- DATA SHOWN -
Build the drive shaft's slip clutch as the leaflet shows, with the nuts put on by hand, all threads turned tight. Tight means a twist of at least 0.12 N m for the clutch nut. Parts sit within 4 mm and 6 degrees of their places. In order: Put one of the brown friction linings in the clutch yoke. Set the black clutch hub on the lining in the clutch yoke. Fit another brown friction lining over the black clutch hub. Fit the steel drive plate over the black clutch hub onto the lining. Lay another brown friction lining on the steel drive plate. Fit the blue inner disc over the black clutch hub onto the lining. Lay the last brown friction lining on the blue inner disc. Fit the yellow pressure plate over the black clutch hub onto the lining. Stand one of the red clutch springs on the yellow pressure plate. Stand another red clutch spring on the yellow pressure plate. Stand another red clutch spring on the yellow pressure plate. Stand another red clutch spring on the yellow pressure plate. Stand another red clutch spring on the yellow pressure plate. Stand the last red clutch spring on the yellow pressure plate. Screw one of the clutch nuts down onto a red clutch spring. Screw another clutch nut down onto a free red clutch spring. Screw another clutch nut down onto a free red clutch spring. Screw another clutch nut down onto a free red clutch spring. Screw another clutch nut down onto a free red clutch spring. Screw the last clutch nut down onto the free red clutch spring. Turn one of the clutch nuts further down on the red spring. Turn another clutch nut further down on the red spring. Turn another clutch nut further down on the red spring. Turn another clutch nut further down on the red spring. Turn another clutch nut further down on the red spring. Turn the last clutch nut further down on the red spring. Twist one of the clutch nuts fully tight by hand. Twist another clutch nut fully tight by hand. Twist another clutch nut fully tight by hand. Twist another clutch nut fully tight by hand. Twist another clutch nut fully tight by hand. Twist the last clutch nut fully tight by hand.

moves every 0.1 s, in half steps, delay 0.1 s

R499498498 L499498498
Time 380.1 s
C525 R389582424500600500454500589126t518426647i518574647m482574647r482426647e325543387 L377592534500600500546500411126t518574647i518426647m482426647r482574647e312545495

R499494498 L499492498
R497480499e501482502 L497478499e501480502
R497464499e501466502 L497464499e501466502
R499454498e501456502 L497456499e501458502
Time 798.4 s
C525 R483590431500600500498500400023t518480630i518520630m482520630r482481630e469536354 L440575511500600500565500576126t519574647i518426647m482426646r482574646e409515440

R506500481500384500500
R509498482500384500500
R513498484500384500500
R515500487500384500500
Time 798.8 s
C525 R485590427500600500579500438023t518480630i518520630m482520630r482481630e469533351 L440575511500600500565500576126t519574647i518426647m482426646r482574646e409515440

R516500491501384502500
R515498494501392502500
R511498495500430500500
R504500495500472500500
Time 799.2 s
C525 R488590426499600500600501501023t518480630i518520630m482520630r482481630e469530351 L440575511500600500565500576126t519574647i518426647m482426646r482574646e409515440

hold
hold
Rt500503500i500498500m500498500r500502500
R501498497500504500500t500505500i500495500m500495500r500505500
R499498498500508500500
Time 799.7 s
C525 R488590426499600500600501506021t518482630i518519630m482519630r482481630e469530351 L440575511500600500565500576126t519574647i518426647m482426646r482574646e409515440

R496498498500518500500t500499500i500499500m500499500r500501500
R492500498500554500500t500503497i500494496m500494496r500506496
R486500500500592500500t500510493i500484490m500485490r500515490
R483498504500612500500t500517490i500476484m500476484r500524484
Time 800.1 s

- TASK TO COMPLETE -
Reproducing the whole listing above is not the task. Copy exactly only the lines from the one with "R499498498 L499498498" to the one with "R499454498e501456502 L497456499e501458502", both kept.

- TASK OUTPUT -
R499498498 L499498498
Time 380.1 s
C525 R389582424500600500454500589126t518426647i518574647m482574647r482426647e325543387 L377592534500600500546500411126t518574647i518426647m482426647r482574647e312545495

R499494498 L499492498
R497480499e501482502 L497478499e501480502
R497464499e501466502 L497464499e501466502
R499454498e501456502 L497456499e501458502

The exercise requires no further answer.